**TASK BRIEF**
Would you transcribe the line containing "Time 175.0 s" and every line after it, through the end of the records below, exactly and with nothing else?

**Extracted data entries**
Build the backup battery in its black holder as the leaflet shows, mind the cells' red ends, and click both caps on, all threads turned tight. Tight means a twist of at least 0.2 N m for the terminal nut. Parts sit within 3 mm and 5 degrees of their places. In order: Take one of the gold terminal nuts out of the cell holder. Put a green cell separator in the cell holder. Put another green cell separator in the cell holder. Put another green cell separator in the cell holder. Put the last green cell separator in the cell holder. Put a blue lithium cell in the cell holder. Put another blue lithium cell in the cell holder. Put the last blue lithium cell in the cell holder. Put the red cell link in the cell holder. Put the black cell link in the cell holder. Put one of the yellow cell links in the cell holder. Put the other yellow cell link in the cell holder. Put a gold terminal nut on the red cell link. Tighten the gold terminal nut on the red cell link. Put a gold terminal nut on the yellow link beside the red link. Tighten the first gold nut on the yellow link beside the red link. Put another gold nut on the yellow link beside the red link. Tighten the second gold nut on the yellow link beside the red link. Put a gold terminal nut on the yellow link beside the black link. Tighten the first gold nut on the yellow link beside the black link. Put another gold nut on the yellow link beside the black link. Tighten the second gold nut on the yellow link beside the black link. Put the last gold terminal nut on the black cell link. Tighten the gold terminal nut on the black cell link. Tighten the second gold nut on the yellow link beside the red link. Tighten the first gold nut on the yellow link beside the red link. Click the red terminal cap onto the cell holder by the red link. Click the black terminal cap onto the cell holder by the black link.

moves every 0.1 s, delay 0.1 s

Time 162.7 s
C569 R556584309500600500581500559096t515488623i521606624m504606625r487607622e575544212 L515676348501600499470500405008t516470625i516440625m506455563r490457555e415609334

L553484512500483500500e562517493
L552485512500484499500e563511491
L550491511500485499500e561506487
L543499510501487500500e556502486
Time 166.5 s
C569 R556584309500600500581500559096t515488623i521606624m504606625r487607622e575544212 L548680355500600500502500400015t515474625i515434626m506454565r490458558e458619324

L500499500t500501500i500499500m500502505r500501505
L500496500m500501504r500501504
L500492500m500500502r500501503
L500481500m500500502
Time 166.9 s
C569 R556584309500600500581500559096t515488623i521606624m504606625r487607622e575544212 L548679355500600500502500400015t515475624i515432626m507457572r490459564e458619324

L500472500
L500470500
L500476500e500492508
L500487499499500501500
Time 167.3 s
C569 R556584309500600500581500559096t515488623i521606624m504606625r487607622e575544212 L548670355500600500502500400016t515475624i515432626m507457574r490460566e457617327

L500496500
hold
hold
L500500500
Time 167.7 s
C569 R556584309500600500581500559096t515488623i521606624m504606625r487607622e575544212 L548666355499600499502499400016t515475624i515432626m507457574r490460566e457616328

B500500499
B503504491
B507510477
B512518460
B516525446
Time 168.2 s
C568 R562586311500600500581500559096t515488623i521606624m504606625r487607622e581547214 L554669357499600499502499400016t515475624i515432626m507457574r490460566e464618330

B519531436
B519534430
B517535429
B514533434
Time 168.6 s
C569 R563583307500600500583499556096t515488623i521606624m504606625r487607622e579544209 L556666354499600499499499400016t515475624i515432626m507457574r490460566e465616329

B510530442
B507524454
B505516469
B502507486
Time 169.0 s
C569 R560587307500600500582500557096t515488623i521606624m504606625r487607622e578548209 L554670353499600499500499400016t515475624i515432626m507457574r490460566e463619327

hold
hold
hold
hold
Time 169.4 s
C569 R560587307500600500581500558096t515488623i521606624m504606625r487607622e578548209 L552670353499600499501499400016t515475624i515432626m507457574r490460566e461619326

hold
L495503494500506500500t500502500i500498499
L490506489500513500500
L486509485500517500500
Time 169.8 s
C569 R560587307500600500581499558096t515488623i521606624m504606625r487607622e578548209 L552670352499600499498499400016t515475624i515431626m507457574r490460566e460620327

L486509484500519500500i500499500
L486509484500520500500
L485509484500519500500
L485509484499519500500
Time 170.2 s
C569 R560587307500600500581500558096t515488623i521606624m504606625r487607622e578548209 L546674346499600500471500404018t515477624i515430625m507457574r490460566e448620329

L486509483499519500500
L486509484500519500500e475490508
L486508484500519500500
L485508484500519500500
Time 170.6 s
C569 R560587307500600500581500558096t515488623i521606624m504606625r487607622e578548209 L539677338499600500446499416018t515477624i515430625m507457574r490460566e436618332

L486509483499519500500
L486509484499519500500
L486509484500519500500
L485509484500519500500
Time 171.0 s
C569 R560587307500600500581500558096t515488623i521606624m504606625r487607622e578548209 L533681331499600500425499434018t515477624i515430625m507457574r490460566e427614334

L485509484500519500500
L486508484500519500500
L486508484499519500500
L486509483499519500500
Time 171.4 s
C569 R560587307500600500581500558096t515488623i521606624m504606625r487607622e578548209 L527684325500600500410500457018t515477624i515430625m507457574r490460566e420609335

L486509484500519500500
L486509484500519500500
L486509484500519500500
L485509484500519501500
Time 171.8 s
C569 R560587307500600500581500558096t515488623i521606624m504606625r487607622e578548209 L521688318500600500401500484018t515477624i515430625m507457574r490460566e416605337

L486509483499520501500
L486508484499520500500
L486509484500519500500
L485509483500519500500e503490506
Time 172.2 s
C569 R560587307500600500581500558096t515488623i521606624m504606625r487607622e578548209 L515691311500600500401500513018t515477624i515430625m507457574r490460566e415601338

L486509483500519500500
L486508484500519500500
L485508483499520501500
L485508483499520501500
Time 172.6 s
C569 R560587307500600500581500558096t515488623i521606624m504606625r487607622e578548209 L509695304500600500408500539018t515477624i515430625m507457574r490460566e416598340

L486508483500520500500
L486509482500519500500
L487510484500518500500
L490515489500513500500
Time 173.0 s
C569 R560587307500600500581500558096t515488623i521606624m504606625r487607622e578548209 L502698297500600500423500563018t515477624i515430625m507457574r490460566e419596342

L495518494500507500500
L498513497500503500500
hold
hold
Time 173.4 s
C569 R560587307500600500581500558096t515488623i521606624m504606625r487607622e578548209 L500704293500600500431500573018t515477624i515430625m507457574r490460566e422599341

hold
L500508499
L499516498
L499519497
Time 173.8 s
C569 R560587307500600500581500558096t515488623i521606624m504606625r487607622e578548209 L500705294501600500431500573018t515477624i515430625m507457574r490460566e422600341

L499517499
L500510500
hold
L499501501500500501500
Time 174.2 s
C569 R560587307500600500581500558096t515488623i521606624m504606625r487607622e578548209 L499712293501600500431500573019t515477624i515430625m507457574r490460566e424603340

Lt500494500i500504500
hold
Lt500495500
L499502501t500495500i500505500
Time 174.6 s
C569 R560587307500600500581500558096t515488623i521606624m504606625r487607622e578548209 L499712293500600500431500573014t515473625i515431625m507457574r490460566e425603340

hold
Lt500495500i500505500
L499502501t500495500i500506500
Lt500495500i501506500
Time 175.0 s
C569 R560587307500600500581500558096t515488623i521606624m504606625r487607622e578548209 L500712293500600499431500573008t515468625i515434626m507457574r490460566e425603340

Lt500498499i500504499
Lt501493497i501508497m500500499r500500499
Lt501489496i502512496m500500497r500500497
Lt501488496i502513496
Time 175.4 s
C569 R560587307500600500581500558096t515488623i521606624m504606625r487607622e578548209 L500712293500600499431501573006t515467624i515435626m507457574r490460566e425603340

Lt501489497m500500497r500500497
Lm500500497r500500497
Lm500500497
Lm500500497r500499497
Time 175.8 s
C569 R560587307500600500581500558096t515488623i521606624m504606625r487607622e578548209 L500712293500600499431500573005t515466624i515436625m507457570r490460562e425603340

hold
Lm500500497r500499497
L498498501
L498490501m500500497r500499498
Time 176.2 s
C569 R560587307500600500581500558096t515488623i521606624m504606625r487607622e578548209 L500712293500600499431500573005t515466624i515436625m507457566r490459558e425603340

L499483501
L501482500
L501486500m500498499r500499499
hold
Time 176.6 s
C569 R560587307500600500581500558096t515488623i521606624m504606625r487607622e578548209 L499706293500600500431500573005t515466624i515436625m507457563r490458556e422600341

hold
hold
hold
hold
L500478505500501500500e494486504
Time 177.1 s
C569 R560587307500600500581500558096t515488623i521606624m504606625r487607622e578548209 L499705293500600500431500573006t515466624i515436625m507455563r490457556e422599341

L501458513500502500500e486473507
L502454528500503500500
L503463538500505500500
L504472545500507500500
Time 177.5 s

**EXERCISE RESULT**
Time 175.0 s
C569 R560587307500600500581500558096t515488623i521606624m504606625r487607622e578548209 L500712293500600499431500573008t515468625i515434626m507457574r490460566e425603340

Lt500498499i500504499
Lt501493497i501508497m500500499r500500499
Lt501489496i502512496m500500497r500500497
Lt501488496i502513496
Time 175.4 s
C569 R560587307500600500581500558096t515488623i521606624m504606625r487607622e578548209 L500712293500600499431501573006t515467624i515435626m507457574r490460566e425603340

Lt501489497m500500497r500500497
Lm500500497r500500497
Lm500500497
Lm500500497r500499497
Time 175.8 s
C569 R560587307500600500581500558096t515488623i521606624m504606625r487607622e578548209 L500712293500600499431500573005t515466624i515436625m507457570r490460562e425603340

hold
Lm500500497r500499497
L498498501
L498490501m500500497r500499498
Time 176.2 s
C569 R560587307500600500581500558096t515488623i521606624m504606625r487607622e578548209 L500712293500600499431500573005t515466624i515436625m507457566r490459558e425603340

L499483501
L501482500
L501486500m500498499r500499499
hold
Time 176.6 s
C569 R560587307500600500581500558096t515488623i521606624m504606625r487607622e578548209 L499706293500600500431500573005t515466624i515436625m507457563r490458556e422600341

hold
hold
hold
hold
L500478505500501500500e494486504
Time 177.1 s
C569 R560587307500600500581500558096t515488623i521606624m504606625r487607622e578548209 L499705293500600500431500573006t515466624i515436625m507455563r490457556e422599341

L501458513500502500500e486473507
L502454528500503500500
L503463538500505500500
L504472545500507500500
Time 177.5 s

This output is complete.